1 minute read

DR MARK ELLIOT-RANKEN

Since I was nine, I’ve known that an artist’s way would be mine after feeling that spine tingling emotion of creating a ‘work of art’. I remember it today (at sixty-eight) that tingling is with me still whenever I create that something out of seemingly nothing.

The completion of my PhD at Newcastle University in 2010 merely emphasised this tingling. I wrote of nomad artists and what being on the move does to the artist as they ‘become other’ on the way.

Since then, I have continued to work exploring painting in as many manifestations as I can. The very language of creativity deeply fascinates me. It’s not about merely communication but exploration of our inner terrain of ‘knowing thyself’ as is chiselled into the lintel on the Temple of Apollo at Delphi. It is a never-ending quest.

However, the relationship between Artist and society has always been a difficult one, why? Perhaps because artists by what they do, a magic the earliest, deepest magic unlike any other shakes just quietly the foundations of a comfortable certainty that society coverts. This is I believe an inherent quality of artists committed to their art because art itself is not quantifiable, explores the not known and bites.

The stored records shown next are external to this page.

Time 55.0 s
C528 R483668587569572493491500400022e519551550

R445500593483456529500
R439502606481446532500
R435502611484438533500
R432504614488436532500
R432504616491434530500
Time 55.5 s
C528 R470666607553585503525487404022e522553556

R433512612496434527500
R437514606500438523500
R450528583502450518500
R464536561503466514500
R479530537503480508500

Art must bite if it to say something meaningful, indeed art and the artist ask, “what do you understand as ‘meaning’?” Do you simply except the multiple a priori that encrust like coral reefs societies’ assertions of what is normal and acceptable to that society. For an artist this is our stock in trade! We go where the rest will not and question that which must be questioned if cultures are to renew themselves along with the societies that so need these questions asked.

I would not be anything else, nothing sends that tingle up my spine like Art. Yet Artists do occupy a problematic, troublesome space, an ‘other’ of long standing within our society especially in capitalist, utilitarian-materialist societies such as Australia and I would suggest always will.